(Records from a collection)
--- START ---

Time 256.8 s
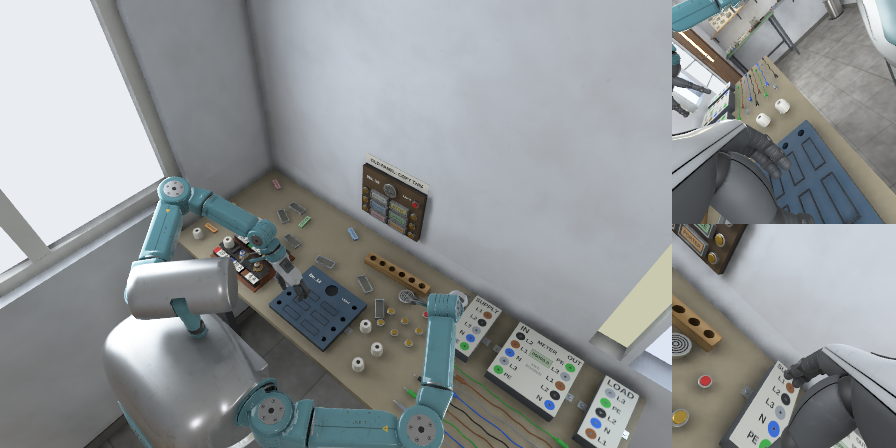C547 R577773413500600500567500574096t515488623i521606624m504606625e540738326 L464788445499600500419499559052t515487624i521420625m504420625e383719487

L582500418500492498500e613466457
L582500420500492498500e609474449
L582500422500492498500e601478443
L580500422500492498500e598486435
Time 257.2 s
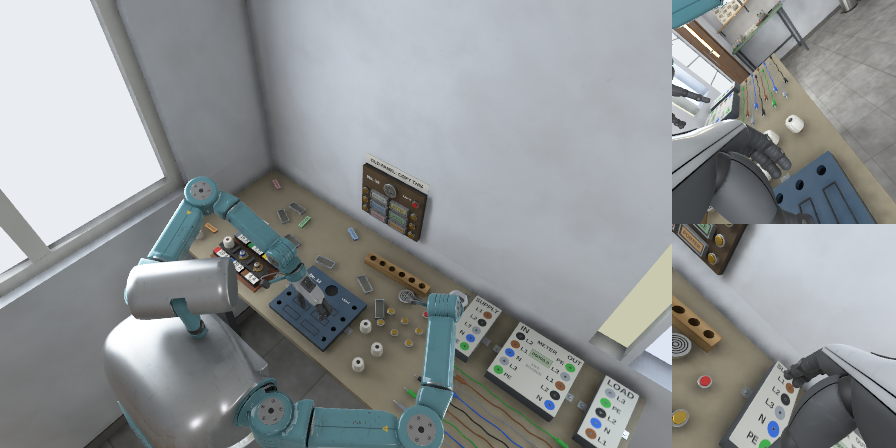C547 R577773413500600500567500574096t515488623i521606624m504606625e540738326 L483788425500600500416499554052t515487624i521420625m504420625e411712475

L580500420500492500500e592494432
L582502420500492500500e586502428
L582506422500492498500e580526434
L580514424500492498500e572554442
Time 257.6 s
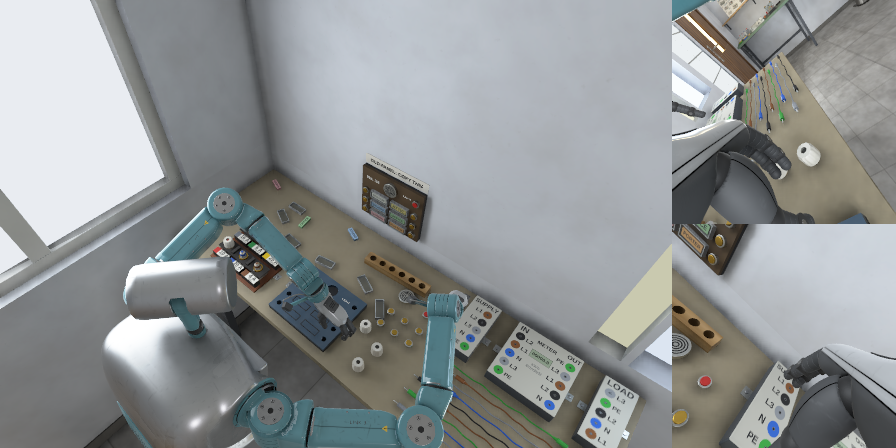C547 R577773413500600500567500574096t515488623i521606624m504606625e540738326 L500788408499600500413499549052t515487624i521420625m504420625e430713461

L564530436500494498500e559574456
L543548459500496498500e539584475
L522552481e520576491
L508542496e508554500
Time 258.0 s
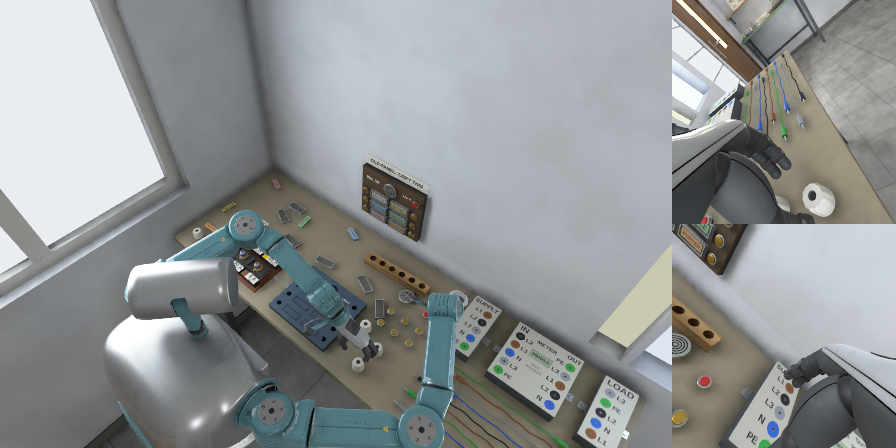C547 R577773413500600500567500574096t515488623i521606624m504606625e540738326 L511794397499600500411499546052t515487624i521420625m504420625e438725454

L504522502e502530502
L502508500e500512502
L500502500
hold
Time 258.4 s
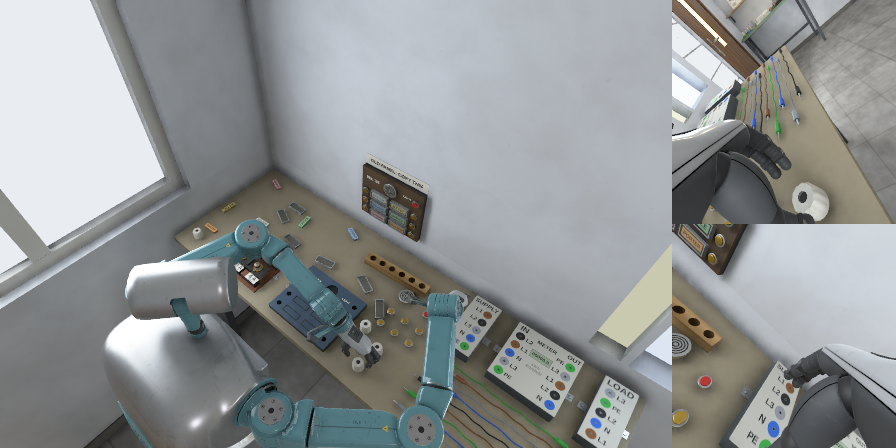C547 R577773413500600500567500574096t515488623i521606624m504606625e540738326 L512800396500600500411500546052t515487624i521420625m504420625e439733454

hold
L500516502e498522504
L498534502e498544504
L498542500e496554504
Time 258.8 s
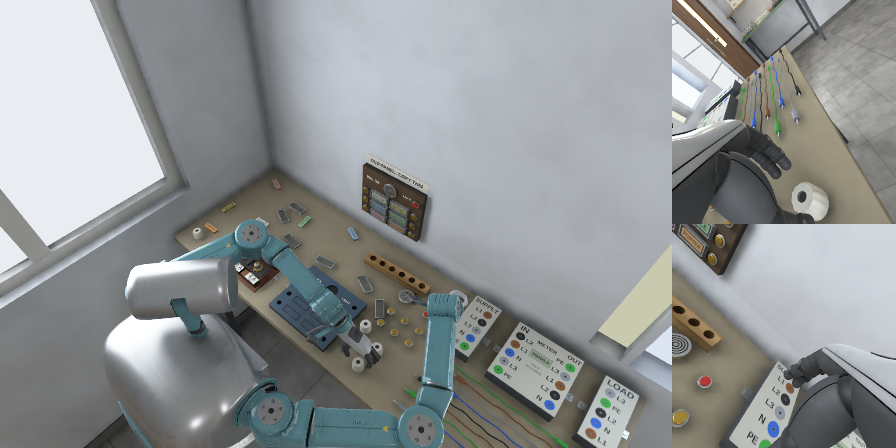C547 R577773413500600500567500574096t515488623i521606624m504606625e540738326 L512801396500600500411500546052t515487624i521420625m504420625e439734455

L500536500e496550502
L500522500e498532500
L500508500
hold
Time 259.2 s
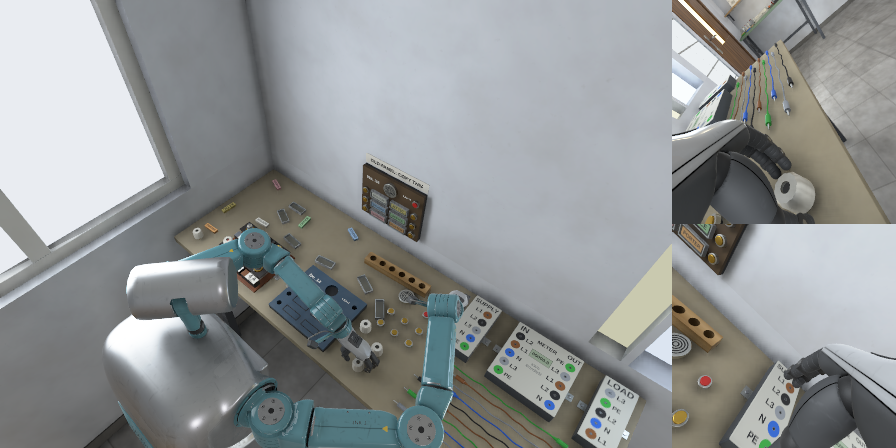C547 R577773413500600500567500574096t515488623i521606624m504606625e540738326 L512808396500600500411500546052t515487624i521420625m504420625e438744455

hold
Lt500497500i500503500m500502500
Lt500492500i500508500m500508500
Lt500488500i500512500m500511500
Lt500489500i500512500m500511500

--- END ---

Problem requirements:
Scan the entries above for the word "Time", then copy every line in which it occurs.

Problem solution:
Time 256.8 s
Time 257.2 s
Time 257.6 s
Time 258.0 s
Time 258.4 s
Time 258.8 s
Time 259.2 s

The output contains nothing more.